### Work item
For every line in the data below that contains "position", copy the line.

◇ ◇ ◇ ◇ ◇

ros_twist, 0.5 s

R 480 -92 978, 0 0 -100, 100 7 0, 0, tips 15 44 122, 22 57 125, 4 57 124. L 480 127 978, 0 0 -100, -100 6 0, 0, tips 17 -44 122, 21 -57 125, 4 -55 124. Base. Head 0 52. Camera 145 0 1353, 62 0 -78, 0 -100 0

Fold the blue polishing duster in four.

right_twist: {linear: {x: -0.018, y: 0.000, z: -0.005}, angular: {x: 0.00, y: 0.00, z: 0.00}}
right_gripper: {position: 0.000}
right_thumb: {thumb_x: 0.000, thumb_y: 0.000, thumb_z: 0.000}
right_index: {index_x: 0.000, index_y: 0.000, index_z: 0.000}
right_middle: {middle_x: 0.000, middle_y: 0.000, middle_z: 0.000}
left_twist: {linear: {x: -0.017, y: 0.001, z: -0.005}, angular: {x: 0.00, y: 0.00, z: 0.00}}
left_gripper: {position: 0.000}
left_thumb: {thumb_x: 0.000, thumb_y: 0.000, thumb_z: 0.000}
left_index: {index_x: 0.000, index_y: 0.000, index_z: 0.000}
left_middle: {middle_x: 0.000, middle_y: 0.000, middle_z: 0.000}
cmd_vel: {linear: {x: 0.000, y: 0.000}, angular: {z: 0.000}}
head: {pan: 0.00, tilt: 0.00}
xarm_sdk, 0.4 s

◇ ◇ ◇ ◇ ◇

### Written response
right_gripper: {position: 0.000}
left_gripper: {position: 0.000}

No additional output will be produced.